Simchowitz is pleased to present Outsiders, the gallery’s first solo show of works by Mars Ibarreche. Born on the beaches of Florida, raised in New York City and adopted by the City of Angels, Mars has lived a life of constant creativity, even when their work goes beyond the confines of the gallery or what is strictly defined as art. For much of the past twenty years, first while living in New York and working with the clothing company A.P.C, and more recently as a designer themselves (formerly under Amber Ibarreche), they have developed a unique aesthetic, one that combines tenderness, sensuality, and humor, with a street/punk intensity and darkness—not just in painting and collage, but via poetry, murals, and clothing.
Their exhibition, Outsiders, features an array of new artworks.
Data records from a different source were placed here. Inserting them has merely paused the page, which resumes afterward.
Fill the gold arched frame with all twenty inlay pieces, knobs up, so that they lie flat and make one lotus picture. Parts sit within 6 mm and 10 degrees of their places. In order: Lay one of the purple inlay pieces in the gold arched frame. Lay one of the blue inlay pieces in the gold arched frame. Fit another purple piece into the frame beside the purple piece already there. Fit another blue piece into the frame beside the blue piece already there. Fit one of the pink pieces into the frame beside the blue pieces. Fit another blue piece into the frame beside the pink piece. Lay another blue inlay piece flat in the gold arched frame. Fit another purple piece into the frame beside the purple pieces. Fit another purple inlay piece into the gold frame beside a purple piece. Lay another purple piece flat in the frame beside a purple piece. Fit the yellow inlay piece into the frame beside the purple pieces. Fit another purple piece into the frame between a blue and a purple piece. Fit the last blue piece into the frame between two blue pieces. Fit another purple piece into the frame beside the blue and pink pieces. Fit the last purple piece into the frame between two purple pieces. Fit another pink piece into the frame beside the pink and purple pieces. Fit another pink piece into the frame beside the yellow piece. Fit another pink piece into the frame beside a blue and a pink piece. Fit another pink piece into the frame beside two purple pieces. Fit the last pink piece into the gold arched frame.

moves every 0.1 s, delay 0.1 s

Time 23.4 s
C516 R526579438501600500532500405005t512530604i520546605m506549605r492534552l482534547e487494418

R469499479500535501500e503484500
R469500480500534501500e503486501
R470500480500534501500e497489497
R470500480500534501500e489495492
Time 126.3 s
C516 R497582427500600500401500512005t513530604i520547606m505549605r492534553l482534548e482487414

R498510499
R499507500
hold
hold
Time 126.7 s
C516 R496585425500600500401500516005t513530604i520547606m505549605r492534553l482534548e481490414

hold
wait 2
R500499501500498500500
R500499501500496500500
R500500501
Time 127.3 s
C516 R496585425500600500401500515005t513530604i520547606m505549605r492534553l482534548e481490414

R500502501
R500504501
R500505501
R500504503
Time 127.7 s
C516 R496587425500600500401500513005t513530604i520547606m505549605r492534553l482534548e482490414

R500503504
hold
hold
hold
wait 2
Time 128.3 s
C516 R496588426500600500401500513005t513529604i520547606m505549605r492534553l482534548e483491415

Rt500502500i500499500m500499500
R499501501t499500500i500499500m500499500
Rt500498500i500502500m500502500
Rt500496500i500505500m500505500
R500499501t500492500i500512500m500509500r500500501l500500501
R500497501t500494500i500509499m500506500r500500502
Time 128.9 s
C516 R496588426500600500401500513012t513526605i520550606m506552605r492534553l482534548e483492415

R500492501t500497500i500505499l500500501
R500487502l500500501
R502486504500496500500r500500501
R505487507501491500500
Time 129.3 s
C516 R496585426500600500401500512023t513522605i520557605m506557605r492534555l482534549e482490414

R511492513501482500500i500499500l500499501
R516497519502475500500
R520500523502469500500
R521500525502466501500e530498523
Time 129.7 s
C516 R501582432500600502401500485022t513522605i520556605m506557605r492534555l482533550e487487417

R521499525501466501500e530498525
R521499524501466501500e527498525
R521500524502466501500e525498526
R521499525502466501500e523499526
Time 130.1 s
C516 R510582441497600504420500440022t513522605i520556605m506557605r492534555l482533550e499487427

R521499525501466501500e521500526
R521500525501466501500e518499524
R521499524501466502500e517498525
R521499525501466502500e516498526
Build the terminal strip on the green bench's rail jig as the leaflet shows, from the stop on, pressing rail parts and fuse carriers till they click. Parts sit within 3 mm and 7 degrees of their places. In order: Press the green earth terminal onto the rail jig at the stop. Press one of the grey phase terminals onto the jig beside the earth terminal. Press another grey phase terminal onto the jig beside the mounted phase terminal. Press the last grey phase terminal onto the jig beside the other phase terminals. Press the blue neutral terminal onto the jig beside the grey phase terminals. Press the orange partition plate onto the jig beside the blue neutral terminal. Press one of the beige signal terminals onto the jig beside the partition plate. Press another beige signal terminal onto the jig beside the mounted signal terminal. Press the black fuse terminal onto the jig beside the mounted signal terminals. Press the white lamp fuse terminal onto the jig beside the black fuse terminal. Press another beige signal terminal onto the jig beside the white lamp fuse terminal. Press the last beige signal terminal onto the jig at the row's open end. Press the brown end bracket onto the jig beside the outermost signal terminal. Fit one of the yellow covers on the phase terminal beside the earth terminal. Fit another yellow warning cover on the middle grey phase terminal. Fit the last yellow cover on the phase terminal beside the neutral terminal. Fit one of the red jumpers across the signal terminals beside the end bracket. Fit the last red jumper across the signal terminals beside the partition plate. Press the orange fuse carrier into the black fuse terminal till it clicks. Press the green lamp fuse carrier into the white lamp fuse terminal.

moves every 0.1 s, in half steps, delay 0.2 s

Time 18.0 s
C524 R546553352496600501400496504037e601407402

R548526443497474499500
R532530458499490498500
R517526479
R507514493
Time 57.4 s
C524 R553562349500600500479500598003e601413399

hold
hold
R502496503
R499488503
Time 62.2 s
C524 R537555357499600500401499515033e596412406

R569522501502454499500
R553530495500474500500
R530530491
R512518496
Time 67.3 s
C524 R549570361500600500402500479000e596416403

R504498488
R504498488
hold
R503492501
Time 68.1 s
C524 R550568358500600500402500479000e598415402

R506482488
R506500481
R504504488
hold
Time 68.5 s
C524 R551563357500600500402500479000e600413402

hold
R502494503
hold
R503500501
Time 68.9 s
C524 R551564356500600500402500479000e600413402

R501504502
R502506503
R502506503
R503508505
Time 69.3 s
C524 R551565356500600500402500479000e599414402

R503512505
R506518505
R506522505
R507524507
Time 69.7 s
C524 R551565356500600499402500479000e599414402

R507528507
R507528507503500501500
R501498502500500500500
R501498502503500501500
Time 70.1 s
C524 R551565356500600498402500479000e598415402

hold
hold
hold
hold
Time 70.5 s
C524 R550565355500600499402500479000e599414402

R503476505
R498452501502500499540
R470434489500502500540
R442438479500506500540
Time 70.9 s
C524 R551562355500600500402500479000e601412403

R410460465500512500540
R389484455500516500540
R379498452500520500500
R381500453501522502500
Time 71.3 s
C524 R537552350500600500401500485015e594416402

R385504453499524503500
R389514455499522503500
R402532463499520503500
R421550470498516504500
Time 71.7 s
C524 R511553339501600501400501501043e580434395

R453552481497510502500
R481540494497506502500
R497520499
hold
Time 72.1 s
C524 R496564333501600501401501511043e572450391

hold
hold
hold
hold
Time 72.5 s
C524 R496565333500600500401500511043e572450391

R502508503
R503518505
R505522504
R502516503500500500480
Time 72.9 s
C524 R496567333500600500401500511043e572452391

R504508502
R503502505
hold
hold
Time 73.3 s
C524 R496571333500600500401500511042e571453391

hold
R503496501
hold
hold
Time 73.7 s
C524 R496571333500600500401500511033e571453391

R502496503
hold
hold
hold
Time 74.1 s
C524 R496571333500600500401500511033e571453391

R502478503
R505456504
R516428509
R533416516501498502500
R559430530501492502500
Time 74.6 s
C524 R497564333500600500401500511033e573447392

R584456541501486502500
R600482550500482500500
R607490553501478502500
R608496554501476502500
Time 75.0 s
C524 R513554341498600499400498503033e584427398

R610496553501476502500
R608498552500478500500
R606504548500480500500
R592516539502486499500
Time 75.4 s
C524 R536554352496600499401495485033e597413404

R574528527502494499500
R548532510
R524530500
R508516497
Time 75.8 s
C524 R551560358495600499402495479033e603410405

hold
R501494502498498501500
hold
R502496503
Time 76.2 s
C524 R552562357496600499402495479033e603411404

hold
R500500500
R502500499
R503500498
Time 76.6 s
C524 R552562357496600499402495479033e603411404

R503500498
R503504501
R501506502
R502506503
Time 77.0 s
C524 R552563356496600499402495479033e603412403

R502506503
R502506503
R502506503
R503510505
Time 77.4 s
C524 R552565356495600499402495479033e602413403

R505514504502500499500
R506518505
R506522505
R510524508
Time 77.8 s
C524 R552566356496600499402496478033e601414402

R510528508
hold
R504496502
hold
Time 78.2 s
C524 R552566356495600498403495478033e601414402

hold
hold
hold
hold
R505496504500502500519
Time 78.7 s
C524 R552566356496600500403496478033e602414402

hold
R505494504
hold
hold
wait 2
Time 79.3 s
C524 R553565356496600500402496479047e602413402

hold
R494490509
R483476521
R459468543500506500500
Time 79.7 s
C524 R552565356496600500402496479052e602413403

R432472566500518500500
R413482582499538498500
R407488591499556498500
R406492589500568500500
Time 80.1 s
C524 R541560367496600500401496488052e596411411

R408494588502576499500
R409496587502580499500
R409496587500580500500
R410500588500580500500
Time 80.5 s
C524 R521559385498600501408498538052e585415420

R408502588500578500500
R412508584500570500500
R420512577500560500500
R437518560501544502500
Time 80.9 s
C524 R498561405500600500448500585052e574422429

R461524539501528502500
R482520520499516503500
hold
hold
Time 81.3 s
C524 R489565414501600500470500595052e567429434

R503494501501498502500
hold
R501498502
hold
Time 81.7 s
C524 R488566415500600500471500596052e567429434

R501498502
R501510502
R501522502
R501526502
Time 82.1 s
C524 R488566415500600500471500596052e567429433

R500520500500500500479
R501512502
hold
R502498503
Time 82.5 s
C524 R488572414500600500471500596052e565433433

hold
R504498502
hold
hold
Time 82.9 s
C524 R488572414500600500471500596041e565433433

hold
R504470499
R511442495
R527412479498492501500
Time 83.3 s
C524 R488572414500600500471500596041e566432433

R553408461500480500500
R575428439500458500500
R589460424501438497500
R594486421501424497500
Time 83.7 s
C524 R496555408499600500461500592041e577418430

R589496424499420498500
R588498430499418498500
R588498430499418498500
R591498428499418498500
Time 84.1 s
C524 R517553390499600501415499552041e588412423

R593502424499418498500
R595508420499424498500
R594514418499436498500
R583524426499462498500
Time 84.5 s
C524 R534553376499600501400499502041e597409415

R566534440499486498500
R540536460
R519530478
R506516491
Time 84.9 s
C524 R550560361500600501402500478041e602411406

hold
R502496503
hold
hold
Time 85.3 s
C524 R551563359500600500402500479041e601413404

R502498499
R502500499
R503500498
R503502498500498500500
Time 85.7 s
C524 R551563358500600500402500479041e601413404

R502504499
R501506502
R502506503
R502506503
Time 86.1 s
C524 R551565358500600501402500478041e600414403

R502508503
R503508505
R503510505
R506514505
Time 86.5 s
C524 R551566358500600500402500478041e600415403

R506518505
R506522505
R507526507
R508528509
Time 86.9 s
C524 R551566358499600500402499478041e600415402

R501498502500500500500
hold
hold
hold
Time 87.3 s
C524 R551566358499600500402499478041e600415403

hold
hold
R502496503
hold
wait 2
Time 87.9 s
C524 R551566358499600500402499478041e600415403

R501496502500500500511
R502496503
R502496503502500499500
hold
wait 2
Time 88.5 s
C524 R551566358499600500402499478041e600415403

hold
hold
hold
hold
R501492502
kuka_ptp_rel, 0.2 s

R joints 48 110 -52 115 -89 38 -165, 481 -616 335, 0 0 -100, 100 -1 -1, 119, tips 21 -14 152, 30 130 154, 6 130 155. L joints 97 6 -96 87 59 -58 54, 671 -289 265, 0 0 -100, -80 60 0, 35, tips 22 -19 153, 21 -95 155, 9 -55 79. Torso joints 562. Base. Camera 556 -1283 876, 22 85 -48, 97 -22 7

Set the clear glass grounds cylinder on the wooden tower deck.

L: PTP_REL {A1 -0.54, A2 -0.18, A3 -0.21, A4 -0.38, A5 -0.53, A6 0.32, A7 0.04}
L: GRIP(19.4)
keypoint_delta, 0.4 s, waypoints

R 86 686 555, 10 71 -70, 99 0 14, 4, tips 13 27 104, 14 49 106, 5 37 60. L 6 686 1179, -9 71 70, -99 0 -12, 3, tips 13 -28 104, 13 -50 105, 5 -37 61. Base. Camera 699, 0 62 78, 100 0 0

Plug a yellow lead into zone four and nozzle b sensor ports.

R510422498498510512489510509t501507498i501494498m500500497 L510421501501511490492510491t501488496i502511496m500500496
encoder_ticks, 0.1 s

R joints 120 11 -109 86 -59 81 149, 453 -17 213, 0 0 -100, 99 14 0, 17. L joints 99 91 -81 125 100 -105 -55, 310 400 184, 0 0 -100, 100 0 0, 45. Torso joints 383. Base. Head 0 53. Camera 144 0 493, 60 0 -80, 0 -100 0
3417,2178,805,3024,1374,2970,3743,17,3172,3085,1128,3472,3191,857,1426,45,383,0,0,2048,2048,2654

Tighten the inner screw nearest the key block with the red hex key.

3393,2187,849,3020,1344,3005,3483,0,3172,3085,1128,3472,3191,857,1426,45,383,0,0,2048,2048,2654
Their work on wood panels exploit the medium of collage effectively, using elements discovered while walking the streets of LA or riding their BMX through back alleys. This gives the work the feel of street art, but the words and phrases used tend to give them a camouflage of shiny optimism (“Time for You, “Love When You,” “You You You A Phenomenon”). For Mars the work’s personal and positive address doesn’t always mean outright optimism. “To have a light thought you also have to have a dark one,” they explain. “That’s kind of how I come up with the phrases, by countering some of the dark thoughts that I’m thinking of.”
This idea becomes all the more evident in Mars’ large oil paintings, which are often composed and quick intuitive gestures straight from their subconscious. Some are composed of intense black scribbles—like a deeply disturbed Cy Twombly—while others are decidedly more joyous and sensuous—where delicate layers of oil paint intertwine and converge like a more street-savvy Gerhard Richter. Mars admits that “some of the paintings come from a place of pain or darkness,” but they can also come from a tender and playful place—as perhaps best seen in their basketball paintings, which were composed entirely out of rolling a painted basketball on canvas. For Mars, who often plays basketball, they tend to convey their favorite aspect of art making—texture. “I try to convey the tangible in everything,” they say, “in the collages, the paintings and even the clothes.” Outsiders is Mars’ first solo gallery show.